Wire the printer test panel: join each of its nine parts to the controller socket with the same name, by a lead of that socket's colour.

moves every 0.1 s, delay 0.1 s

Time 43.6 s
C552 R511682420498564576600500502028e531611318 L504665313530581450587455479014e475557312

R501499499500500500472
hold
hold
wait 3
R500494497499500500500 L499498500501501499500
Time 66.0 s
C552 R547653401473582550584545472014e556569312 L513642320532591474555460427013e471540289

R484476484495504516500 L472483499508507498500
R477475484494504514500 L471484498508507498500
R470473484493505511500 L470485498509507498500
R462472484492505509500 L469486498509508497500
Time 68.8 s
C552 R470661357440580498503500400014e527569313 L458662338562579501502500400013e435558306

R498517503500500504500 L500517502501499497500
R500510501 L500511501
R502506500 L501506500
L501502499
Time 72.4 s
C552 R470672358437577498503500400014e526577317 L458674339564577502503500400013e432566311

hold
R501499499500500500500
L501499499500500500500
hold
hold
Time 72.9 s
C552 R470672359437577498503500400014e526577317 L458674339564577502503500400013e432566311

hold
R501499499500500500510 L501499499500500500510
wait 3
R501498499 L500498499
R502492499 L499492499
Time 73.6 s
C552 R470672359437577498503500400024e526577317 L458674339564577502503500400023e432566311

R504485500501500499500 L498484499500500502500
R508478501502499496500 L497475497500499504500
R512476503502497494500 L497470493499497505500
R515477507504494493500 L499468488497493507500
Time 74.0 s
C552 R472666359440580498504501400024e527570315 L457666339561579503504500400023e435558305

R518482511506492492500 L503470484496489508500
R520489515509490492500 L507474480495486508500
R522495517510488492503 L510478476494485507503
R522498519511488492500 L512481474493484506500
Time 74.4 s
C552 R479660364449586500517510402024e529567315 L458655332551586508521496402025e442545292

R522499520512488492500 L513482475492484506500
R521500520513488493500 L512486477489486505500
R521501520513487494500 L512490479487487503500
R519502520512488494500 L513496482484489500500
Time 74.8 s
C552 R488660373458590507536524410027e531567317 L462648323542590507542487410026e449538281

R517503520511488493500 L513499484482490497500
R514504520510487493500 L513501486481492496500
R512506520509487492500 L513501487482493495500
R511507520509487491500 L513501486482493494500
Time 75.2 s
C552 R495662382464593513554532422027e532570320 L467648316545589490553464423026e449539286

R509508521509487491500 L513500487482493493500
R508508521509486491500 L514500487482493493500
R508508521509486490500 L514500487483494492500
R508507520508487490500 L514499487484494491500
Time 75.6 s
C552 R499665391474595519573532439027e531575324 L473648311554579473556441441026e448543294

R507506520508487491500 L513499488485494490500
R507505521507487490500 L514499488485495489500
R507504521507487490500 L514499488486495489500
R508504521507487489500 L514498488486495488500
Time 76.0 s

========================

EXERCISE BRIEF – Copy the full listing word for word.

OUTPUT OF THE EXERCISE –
Wire the printer test panel: join each of its nine parts to the controller socket with the same name, by a lead of that socket's colour.

moves every 0.1 s, delay 0.1 s

Time 43.6 s
C552 R511682420498564576600500502028e531611318 L504665313530581450587455479014e475557312

R501499499500500500472
hold
hold
wait 3
R500494497499500500500 L499498500501501499500
Time 66.0 s
C552 R547653401473582550584545472014e556569312 L513642320532591474555460427013e471540289

R484476484495504516500 L472483499508507498500
R477475484494504514500 L471484498508507498500
R470473484493505511500 L470485498509507498500
R462472484492505509500 L469486498509508497500
Time 68.8 s
C552 R470661357440580498503500400014e527569313 L458662338562579501502500400013e435558306

R498517503500500504500 L500517502501499497500
R500510501 L500511501
R502506500 L501506500
L501502499
Time 72.4 s
C552 R470672358437577498503500400014e526577317 L458674339564577502503500400013e432566311

hold
R501499499500500500500
L501499499500500500500
hold
hold
Time 72.9 s
C552 R470672359437577498503500400014e526577317 L458674339564577502503500400013e432566311

hold
R501499499500500500510 L501499499500500500510
wait 3
R501498499 L500498499
R502492499 L499492499
Time 73.6 s
C552 R470672359437577498503500400024e526577317 L458674339564577502503500400023e432566311

R504485500501500499500 L498484499500500502500
R508478501502499496500 L497475497500499504500
R512476503502497494500 L497470493499497505500
R515477507504494493500 L499468488497493507500
Time 74.0 s
C552 R472666359440580498504501400024e527570315 L457666339561579503504500400023e435558305

R518482511506492492500 L503470484496489508500
R520489515509490492500 L507474480495486508500
R522495517510488492503 L510478476494485507503
R522498519511488492500 L512481474493484506500
Time 74.4 s
C552 R479660364449586500517510402024e529567315 L458655332551586508521496402025e442545292

R522499520512488492500 L513482475492484506500
R521500520513488493500 L512486477489486505500
R521501520513487494500 L512490479487487503500
R519502520512488494500 L513496482484489500500
Time 74.8 s
C552 R488660373458590507536524410027e531567317 L462648323542590507542487410026e449538281

R517503520511488493500 L513499484482490497500
R514504520510487493500 L513501486481492496500
R512506520509487492500 L513501487482493495500
R511507520509487491500 L513501486482493494500
Time 75.2 s
C552 R495662382464593513554532422027e532570320 L467648316545589490553464423026e449539286

R509508521509487491500 L513500487482493493500
R508508521509486491500 L514500487482493493500
R508508521509486490500 L514500487483494492500
R508507520508487490500 L514499487484494491500
Time 75.6 s
C552 R499665391474595519573532439027e531575324 L473648311554579473556441441026e448543294

R507506520508487491500 L513499488485494490500
R507505521507487490500 L514499488485495489500
R507504521507487490500 L514499488486495489500
R508504521507487489500 L514498488486495488500
Time 76.0 s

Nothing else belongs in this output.